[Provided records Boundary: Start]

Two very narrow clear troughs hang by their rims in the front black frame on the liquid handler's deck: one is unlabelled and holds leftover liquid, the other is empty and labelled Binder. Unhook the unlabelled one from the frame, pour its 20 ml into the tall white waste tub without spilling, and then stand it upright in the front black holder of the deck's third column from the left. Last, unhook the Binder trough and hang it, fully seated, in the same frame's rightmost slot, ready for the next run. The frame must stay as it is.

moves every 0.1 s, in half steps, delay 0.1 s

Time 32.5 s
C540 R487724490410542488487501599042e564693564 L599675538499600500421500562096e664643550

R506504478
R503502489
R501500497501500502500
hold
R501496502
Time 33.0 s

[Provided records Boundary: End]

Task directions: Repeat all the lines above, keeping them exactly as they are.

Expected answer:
Two very narrow clear troughs hang by their rims in the front black frame on the liquid handler's deck: one is unlabelled and holds leftover liquid, the other is empty and labelled Binder. Unhook the unlabelled one from the frame, pour its 20 ml into the tall white waste tub without spilling, and then stand it upright in the front black holder of the deck's third column from the left. Last, unhook the Binder trough and hang it, fully seated, in the same frame's rightmost slot, ready for the next run. The frame must stay as it is.

moves every 0.1 s, in half steps, delay 0.1 s

Time 32.5 s
C540 R487724490410542488487501599042e564693564 L599675538499600500421500562096e664643550

R506504478
R503502489
R501500497501500502500
hold
R501496502
Time 33.0 s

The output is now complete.